とは言え、ボッチが染み付いた僕は、これ以上ここにいると人に酔いそうだったので、こっそり会場を後にした。
「ハルト」アレイスター先生が声を掛けてきた。
「いいんですか?抜け出してきて」
「主役の君が言うセリフじゃないだろ」
「あはは……ちょっと人に酔ってしまって」
「私も、そんな感じだ。あまり社交的な性格ではないのでな」超意外だ。
「アレイスター先生」
「何だ」
「僕、明日から聖皇国に向かいます」
「は?」
「いえ、停学期間を利用して、冒険者ランクをダイヤに上げようと思いまして」
「これだけの功績を挙げたのだ、停学など赦免されるぞ?」
「それはそれですよ、先生が心を鬼にして、僕に厳しく接してくれた意味がなくなってしまいます」
「なんだ、私の意図をしっかり汲み取っていてくれたのか……」
「だって、先生はすぐ顔に出ますからね。

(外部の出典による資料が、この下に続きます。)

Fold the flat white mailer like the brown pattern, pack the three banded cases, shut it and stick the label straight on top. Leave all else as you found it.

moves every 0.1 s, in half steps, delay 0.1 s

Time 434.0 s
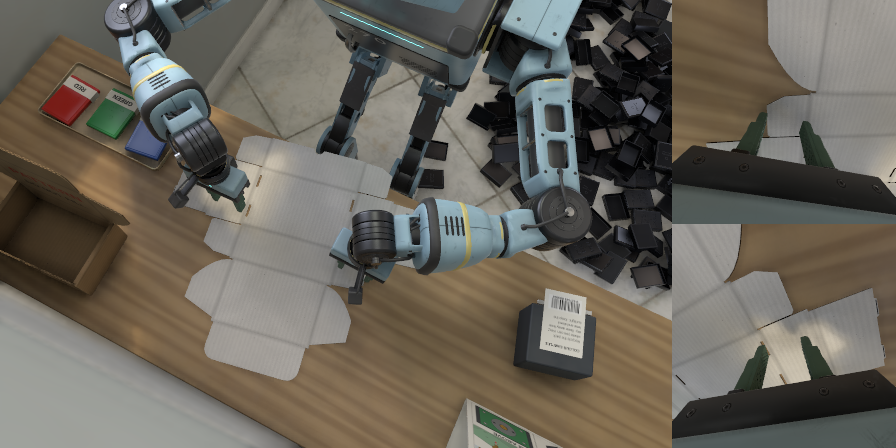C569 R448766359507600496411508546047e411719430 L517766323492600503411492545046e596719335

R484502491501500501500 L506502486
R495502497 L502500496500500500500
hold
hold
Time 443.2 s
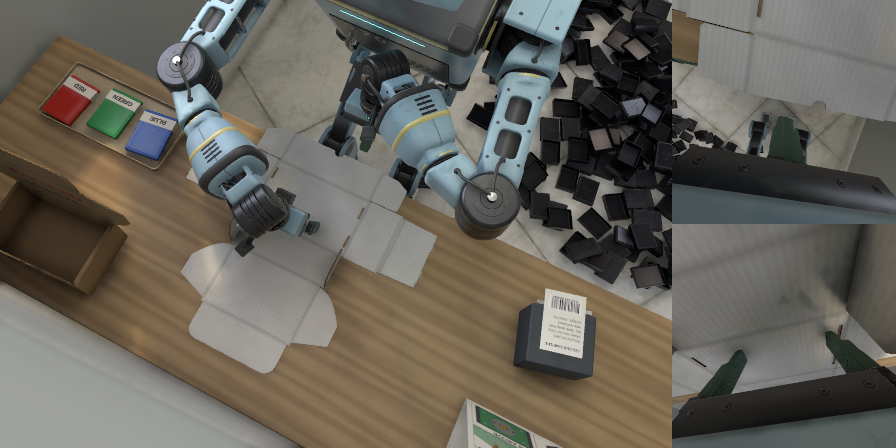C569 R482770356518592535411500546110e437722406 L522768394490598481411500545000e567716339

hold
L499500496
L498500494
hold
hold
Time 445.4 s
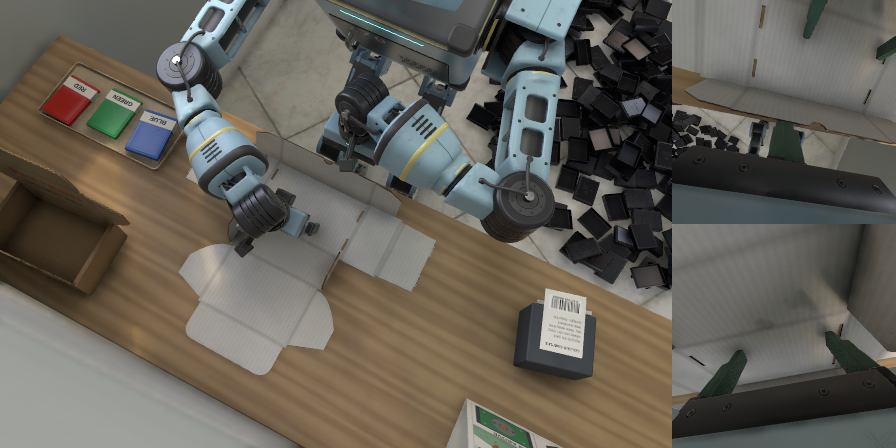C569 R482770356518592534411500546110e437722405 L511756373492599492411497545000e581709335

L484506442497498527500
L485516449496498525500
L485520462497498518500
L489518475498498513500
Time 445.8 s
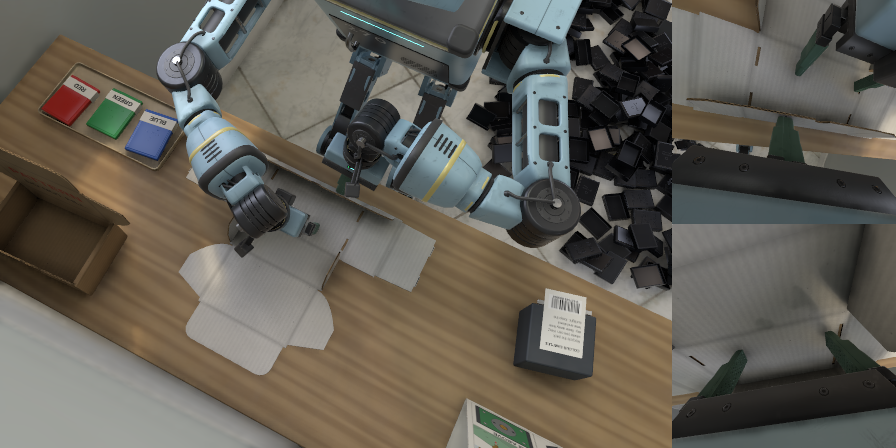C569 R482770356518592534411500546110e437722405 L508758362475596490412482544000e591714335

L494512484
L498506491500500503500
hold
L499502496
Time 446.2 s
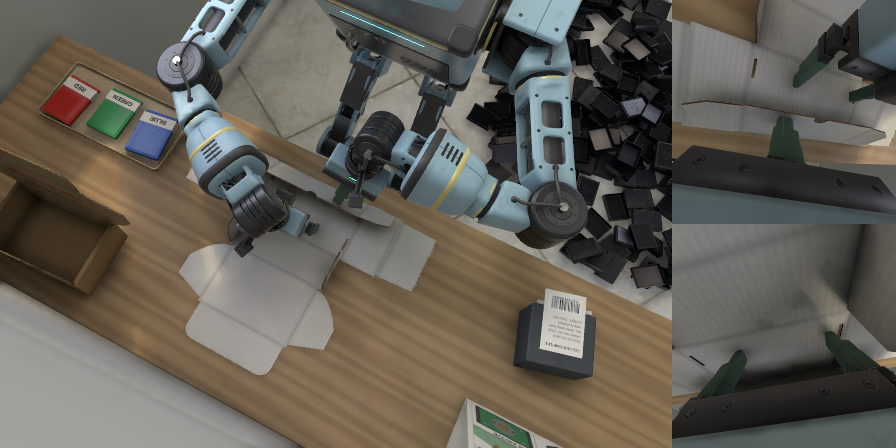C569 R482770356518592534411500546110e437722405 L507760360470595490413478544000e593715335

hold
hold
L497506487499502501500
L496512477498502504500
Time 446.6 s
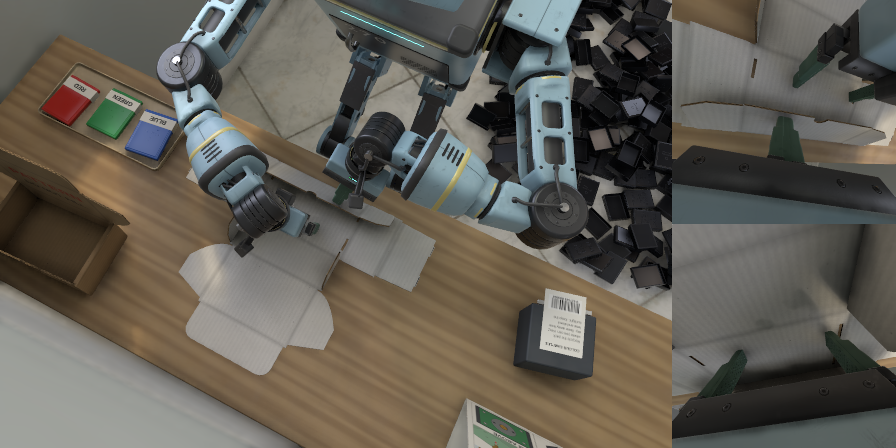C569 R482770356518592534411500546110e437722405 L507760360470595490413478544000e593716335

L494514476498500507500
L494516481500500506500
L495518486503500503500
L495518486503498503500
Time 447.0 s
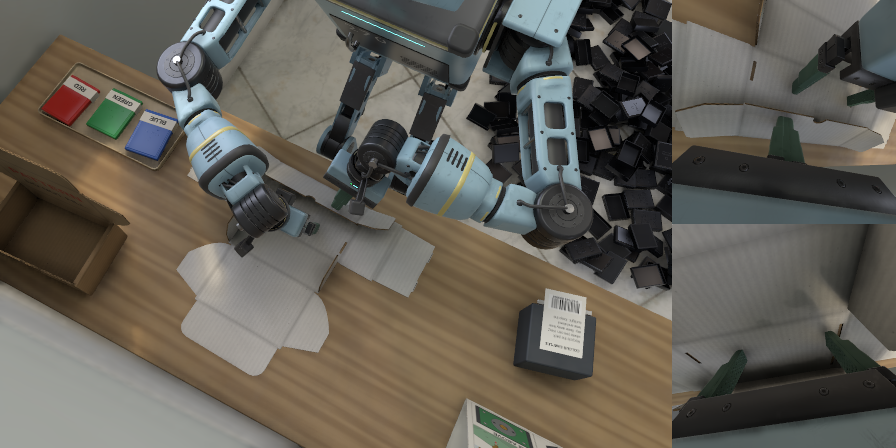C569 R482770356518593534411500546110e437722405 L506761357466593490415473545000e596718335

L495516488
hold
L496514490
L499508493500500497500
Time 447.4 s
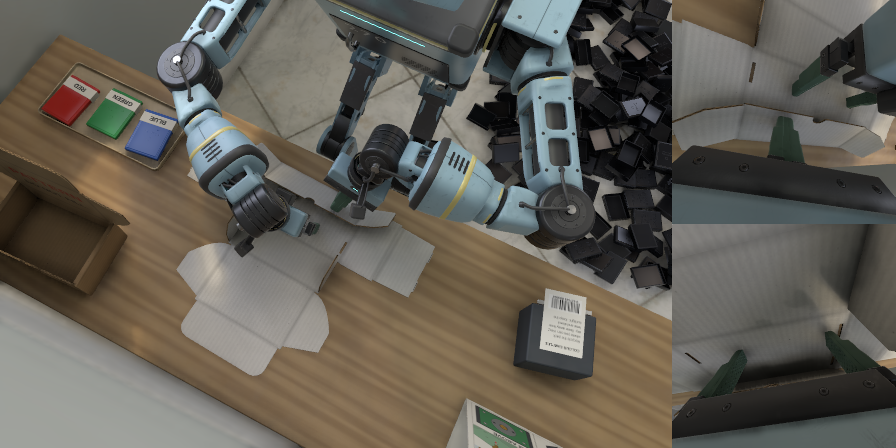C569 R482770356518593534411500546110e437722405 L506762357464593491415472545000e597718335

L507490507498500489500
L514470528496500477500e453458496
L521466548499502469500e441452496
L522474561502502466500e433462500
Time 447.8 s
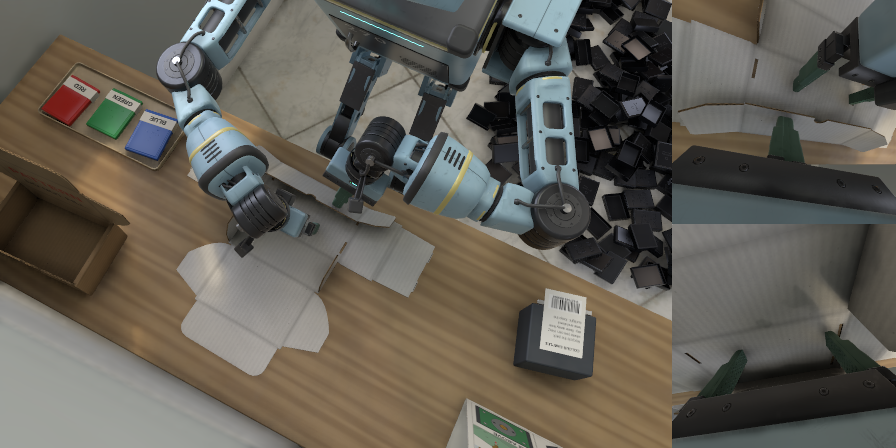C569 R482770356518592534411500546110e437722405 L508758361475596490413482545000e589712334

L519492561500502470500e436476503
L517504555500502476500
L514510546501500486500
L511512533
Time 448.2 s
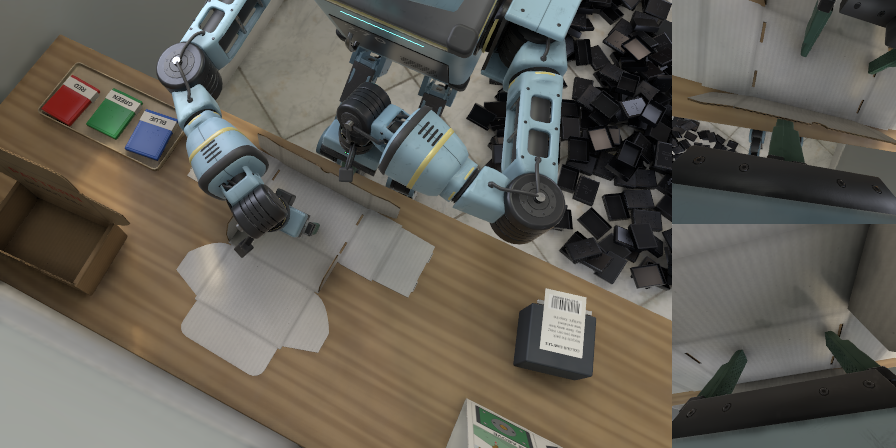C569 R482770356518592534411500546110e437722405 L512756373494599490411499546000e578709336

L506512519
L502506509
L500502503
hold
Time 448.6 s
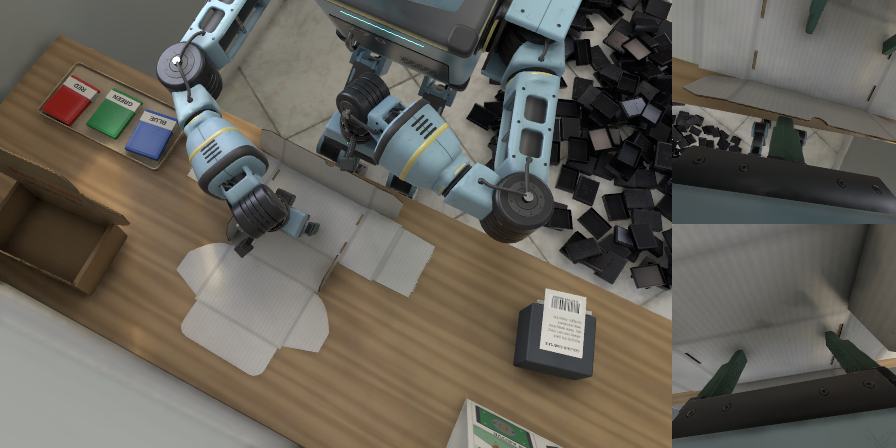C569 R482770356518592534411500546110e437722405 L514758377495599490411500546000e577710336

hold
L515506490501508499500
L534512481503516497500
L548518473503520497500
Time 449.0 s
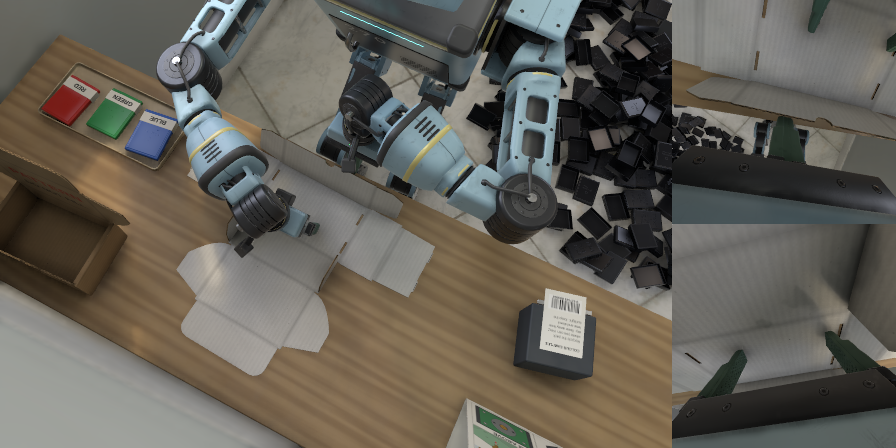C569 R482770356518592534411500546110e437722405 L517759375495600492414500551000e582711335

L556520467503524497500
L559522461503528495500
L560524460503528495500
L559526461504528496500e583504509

きっと皆んな分かってると思いますよ?」
「な、な、な、なんだと!?」
「嘘ですよ、可愛いですね先生」
「こ……こら!大人をからかうな!」僕はもっと大人です。
「分かった、皆んなには、私から伝えておこう、君のことだから大丈夫だとは思うが、道中気をつけてな」
「はい、ありがとうございます」
マイオピアを守りきり、後顧の憂いもなくなり、聖皇国に旅立つ事を決意した。停学期間中にランクアップできるかは分からないが、1度行ってしまえば瞬間移動でどうとでもなるので、聖皇国にさえ無事到着する事が出来れば目的達成だ。
できれば、ルナ達にも会いたいが、根回ししてもらってまで編入した学園を、停学になった事実を伝えるのが怖い気持ちもある。